Edit: Now returning dictionaries when querying with wild cards (None), and single values otherwise.

MizardX
Why return lists? Seems it should either return a dictionary (so you know what each number represents) or a sum (since that's all you can really do with the list).
Ben Blank
+4  A: 

If the number of nesting levels is small, I use collections.defaultdict for this:

from collections import defaultdict

def nested_dict_factory(): 
  return defaultdict(int)
def nested_dict_factory2(): 
  return defaultdict(nested_dict_factory)
db = defaultdict(nested_dict_factory2)

db['new jersey']['mercer county']['plumbers'] = 3
db['new jersey']['mercer county']['programmers'] = 81

Using defaultdict like this avoids a lot of messy setdefault(), get(), etc.

+1: defaultdict is one of my all-time favourite additions to python. No more .setdefault()!
John Fouhy
+1  A: 

For easy iterating over your nested dictionary, why not just write a simple generator?

def each_job(my_dict):
    for state, a in my_dict.items():
        for county, b in a.items():
            for job, value in b.items():
                yield {
                    'state'  : state,
                    'county' : county,
                    'job'    : job,
                    'value'  : value
                }

So then, if you have your compilicated nested dictionary, iterating over it becomes simple:

for r in each_job(my_dict):
    print "There are %d %s in %s, %s" % (r['value'], r['job'], r['county'], r['state'])

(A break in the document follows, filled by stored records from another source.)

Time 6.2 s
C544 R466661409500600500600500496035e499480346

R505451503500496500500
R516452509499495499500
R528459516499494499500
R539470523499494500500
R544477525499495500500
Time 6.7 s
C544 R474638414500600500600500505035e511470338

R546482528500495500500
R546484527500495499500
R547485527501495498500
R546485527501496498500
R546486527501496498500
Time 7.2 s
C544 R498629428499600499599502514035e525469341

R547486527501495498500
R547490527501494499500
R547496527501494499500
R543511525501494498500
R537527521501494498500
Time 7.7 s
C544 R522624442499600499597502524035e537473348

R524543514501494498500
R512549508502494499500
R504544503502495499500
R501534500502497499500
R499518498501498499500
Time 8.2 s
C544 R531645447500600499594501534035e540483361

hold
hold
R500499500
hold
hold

Obviously your generator can yield whatever format of data is useful to you.

Why are you using try catch blocks to read the tree? It's easy enough (and probably safer) to query whether a key exists in a dict before trying to retrieve it. A function using guard clauses might look like this:

if not my_dict.has_key('new jersey'):
    return False

nj_dict = my_dict['new jersey']
...

Or, a perhaps somewhat verbose method, is to use the get method:

value = my_dict.get('new jersey', {}).get('middlesex county', {}).get('salesmen', 0)

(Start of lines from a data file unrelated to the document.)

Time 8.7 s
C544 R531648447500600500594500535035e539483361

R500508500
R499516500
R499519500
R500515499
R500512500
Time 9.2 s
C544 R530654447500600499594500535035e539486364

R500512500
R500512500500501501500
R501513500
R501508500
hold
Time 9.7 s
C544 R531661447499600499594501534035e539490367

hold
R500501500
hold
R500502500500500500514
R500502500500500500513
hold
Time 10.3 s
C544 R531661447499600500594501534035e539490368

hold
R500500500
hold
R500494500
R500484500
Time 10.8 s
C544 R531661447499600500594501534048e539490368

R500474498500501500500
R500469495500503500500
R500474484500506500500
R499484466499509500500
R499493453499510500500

But for a somewhat more succinct way, you might want to look at using a collections.defaultdict, which is part of the standard library since python 2.5.

import collections

def state_struct(): return collections.defaultdict(county_struct)
def county_struct(): return collections.defaultdict(job_struct)
def job_struct(): return 0

my_dict = collections.defaultdict(state_struct)

print my_dict['new jersey']['middlesex county']['salesmen']

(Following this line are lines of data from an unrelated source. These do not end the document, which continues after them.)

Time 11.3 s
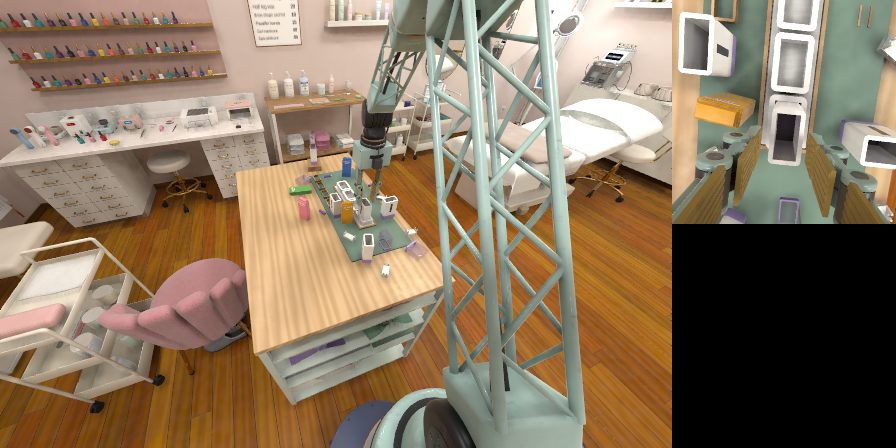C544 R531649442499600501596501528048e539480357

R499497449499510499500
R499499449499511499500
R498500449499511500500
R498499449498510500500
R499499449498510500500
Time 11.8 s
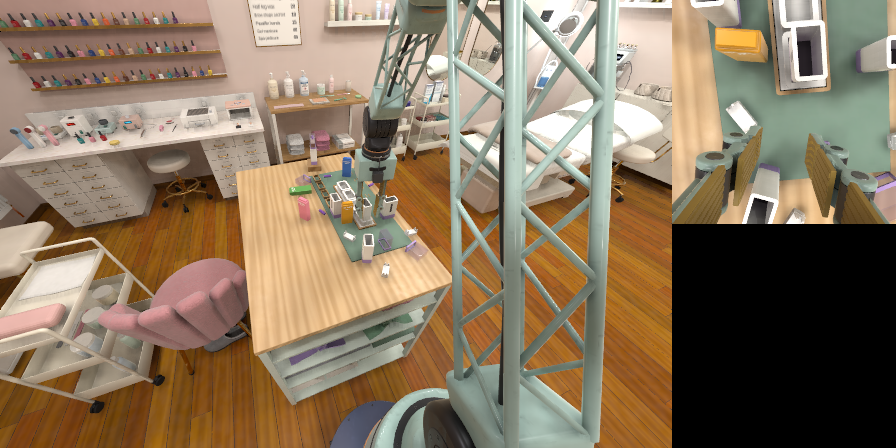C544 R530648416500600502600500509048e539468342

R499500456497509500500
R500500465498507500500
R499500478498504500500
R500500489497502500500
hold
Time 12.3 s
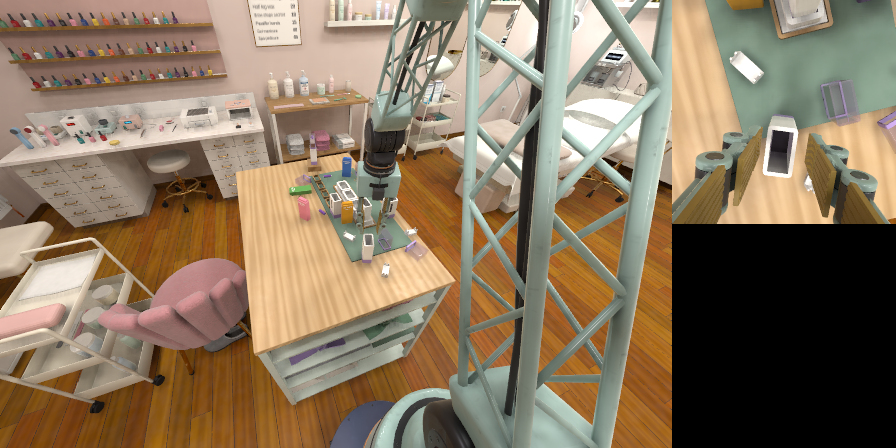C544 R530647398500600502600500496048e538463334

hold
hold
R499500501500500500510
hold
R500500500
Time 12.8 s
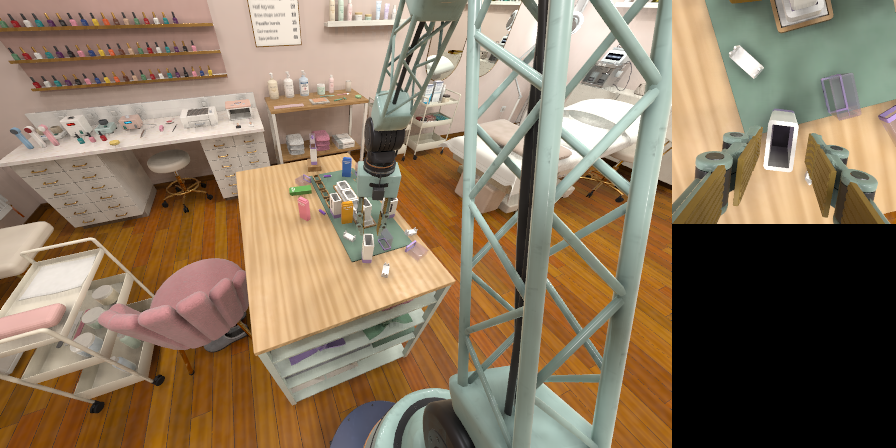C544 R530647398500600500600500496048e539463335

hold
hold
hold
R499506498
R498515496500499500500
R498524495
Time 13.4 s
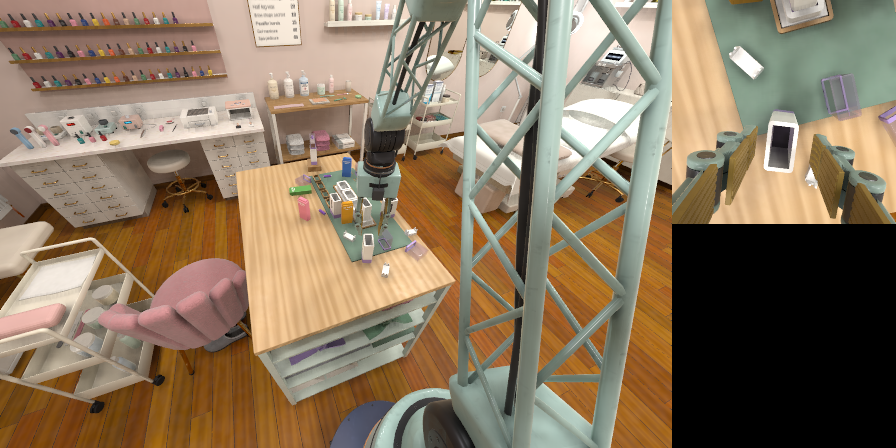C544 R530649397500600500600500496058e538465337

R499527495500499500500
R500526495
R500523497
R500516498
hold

I'm making assumptions about the meaning of your data structure here, but it should be easy to adjust for what you actually want to do.

SpoonMeiser
+6  A: 

I would create a YAML file and read it in using PyYaml.

Step 1: Cut a hole in a box. Err--wrong set of instructions.

Step 2: Create a YAML file, "employment.yml":

new jersey:
  mercer county:
    pumbers: 3
    programmers: 81
  middlesex county:
    salesmen: 62
    programmers: 81
new york:
  queens county:
    plumbers: 9
    salesmen: 36

Step 3: Read it in Python

import yaml
file_handle = open("employment.yml")
my_shnazzy_dictionary = yaml.safe_load(file_handle)
file_handle.close()

and now my_shnazzy_dictionary has all your values. If you needed to do this on the fly, create a temporary YAML file & read it back in.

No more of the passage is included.